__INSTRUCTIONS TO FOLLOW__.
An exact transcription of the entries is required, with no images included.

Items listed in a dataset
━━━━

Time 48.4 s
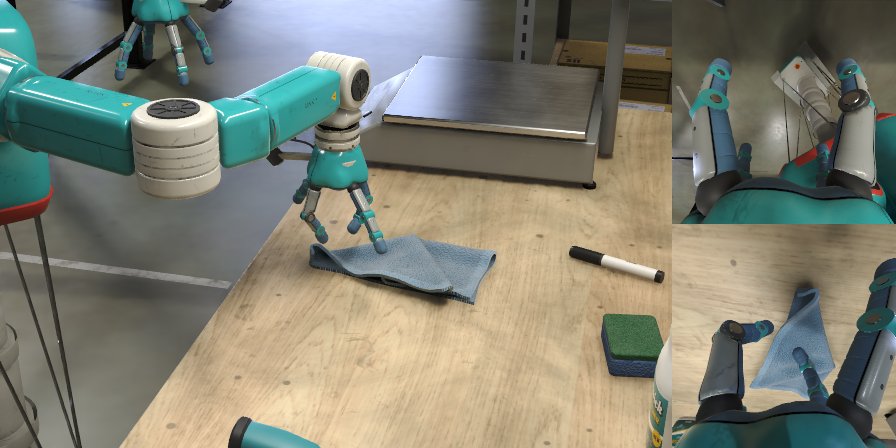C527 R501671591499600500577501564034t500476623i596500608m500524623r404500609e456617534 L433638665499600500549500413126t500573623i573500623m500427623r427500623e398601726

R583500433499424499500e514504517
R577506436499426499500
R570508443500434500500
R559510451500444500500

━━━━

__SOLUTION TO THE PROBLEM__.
Time 48.4 s
C527 R501671591499600500577501564034t500476623i596500608m500524623r404500609e456617534 L433638665499600500549500413126t500573623i573500623m500427623r427500623e398601726

R583500433499424499500e514504517
R577506436499426499500
R570508443500434500500
R559510451500444500500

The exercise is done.